AI agent audit trails:
what they are, and how to verify one.

An agent that can act on your business needs a record of what it did. The hard part is not writing the record. It is being able to prove, later, that the record was not changed. This guide covers what to capture, the design choices that decide whether a log is evidence or just a story, and what the EU AI Act's logging rules require, on a high-risk timeline that now reaches into 2027.

An AI agent audit trail is a record of every action an agent took: which tool it called, with what inputs and outputs, on whose behalf, when, and whether the action was allowed or blocked. A chat transcript tells you what was said. An audit trail is built to answer a harder question: who told the agent to do that, and can you prove the record itself was not edited afterward.

That second clause is the whole topic. Most teams discover it the first time someone asks them to demonstrate, not assert, that an agent did only what they claim. We build Pinchy, a self-hosted AI agent platform whose audit trail is one of its core features, so we have a stake here. The design discussion below stands on its own either way, and the parts where the answer is genuinely contested are marked as such.
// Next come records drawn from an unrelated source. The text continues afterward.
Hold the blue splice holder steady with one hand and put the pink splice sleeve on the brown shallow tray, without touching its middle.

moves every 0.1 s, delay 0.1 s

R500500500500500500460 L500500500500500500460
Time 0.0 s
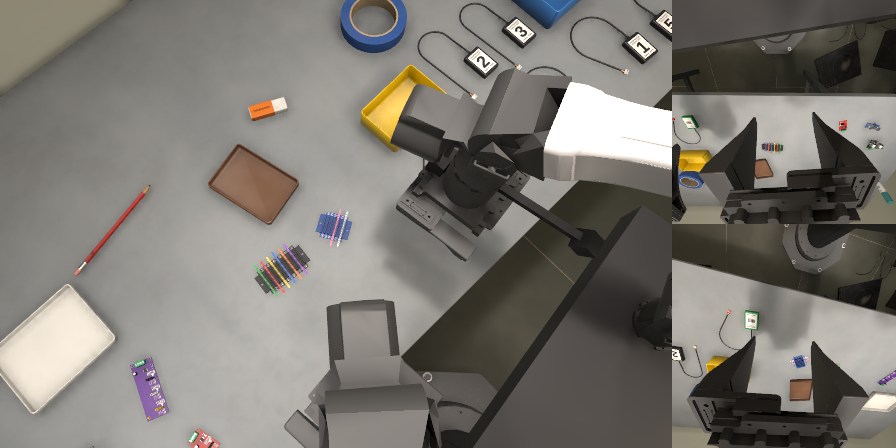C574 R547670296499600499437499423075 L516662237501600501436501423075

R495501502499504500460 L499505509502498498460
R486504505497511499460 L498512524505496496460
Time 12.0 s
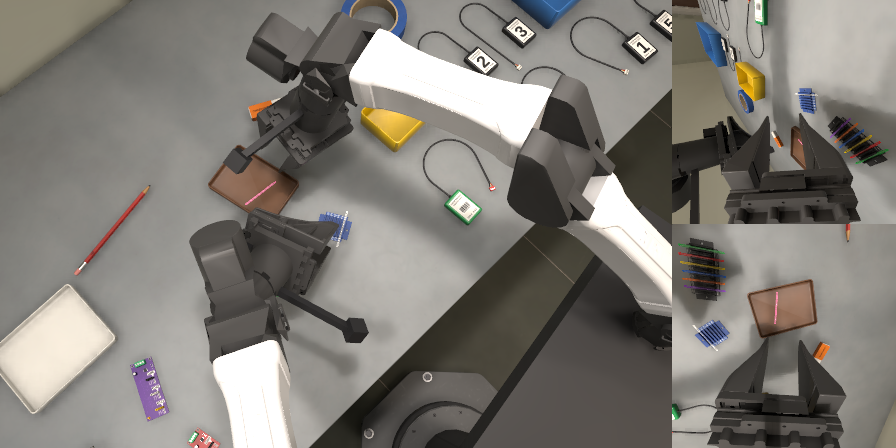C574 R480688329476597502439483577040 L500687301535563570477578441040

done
Why an agent audit trail is not just application logging

Every backend already writes logs. The instinct is to point an agent at the same pipeline and call it done. Three things make that insufficient.

The log is the evidence, and ordinary logs are editable. As one analysis of the EU AI Act's logging mandate put it, application logs "live on infrastructure someone controls. They can be edited or replaced without anyone noticing," and "if your logs can be silently altered and you can't show otherwise, their evidentiary value is zero" (Help Net Security). A log you can quietly rewrite proves nothing about an autonomous system that took actions on your behalf.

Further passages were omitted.